1. Saarland
  2. Landespolitik

Saarland: Krebskranke Frau hat keinen Anspruch auf sofortige Corona-Impfung

Verwaltungsgericht Saarlouis : Krebskranke Saarländerin hat keinen Anspruch auf sofortige Corona-Impfung

Die 69-Jährige wollte sofort gegen das Coronavirus geimpft werden. Die Richter des Verwaltungsgerichts in Saarlouis bestritten, dass sie einen Anspruch auf eine Vorrang-Behandlung hat – aus mehreren Gründen.

Eine krebskranke Saarländerin hat keinen Anspruch auf eine sofortige Impfung gegen eine Covid-19-Erkrankung. Die 6. Kammer des Verwaltungsgerichts in Saarlouis wies am Donnerstag ihren Antrag auf Erlass einer einstweiligen Anordnung zurück (Az: 6 L 90/21).

Die 69-Jährige gehöre weder aufgrund ihres Alters noch aufgrund ihrer Erkrankung zu der Personengruppe, der nach der Impf-Verordnung die höchste Priorität eingeräumt werde. Die in der Verordnung vorgenommene Priorisierung entspreche im Wesentlichen den Beschlussempfehlungen der am Robert-Koch-Institut angesiedelten Ständigen Impfkommission und sei nicht zu beanstanden.

Insbesondere überzeuge die vorrangige Impfung von Personen, die 80 Jahre und älter seien, weil damit in größtmöglicher Zahl schwere Erkrankungen und Todesfälle verhindert werden könnten, erklärten die Richter der für das Infektionsschutzgesetz zuständigen 6. Kammer.

Nach den bisherigen wissenschaftlichen Erkenntnissen zu dem Verlauf einer Covid-19-Erkrankung sei das Alter der alles entscheidende Risikofaktor für einen schweren bis hin zu einem tödlichen Verlauf der Erkrankung.

Daneben spielten bestehende Vorerkrankungen eine untergeordnete Rolle.

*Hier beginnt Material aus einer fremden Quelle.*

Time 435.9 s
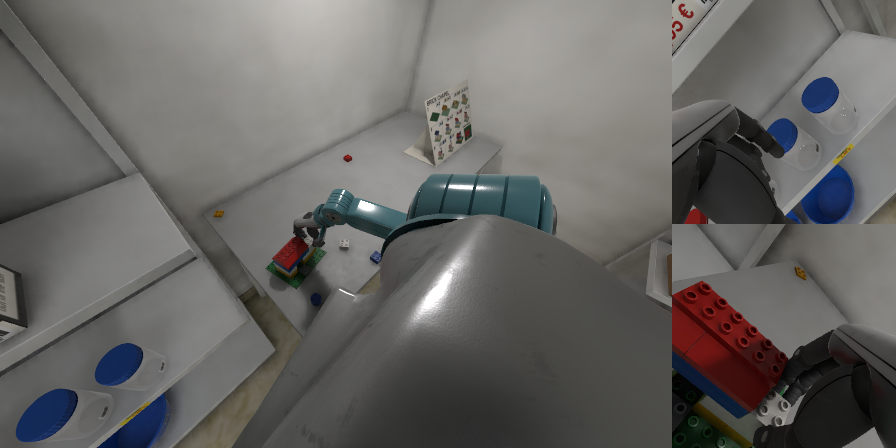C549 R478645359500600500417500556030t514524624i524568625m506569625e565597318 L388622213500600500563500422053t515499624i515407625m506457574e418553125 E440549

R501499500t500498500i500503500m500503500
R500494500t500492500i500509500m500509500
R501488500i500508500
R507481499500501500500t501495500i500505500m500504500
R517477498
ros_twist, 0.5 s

So sei etwa das Risiko für einen Krebserkrankten, infolge einer Covid-19-Erkrankung ins Krankenhaus zu müssen oder an Covid-19 zu sterben, deutlich geringer als das entsprechende Risiko einer Person von 80 Jahren oder älter.

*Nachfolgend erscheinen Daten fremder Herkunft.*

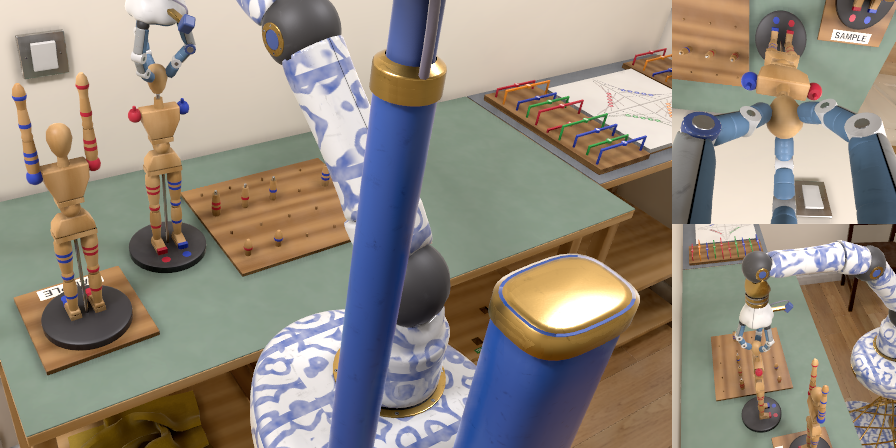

Ein atypischer Ausnahmefall, der es nach der Corona-Impfverordnung zulassen würde, von der festgelegten Reihenfolge der Priorisierung abzuweichen und für die Antragstellerin eine höhere Priorisierung zuzulassen, liege nicht vor.

Ein Anspruch der Antragstellerin ergebe sich auch nicht bei Annahme einer Verfassungswidrigkeit der Coronavirus-Impfverordnung wegen Verstoßes gegen den Parlamentsvorbehalt. Die derzeit praktizierte Impfreihenfolge sei sachlich gerechtfertigt. Eine unzulässige Ungleichbehandlung der Antragstellerin gegenüber Personen, die derzeit bereits eine Impfung erhielten, liege nicht vor.

Im Übrigen bestehe für die Antragstellerin seit dem 16. Februar die Möglichkeit, einen Antrag auf Überprüfung ihres Einzelfalles durch die Saarländische Impfkommission für Härtefälle zu stellen, um eine prioritäre und damit zeitnahe Impfung zu erhalten. Damit werde der besonderen gesundheitlichen Situation der Antragstellerin hinreichend Rechnung getragen.

Gegen die Entscheidung kann die Frau binnen zwei Wochen Beschwerde beim Oberverwaltungsgericht des Saarlandes einlegen.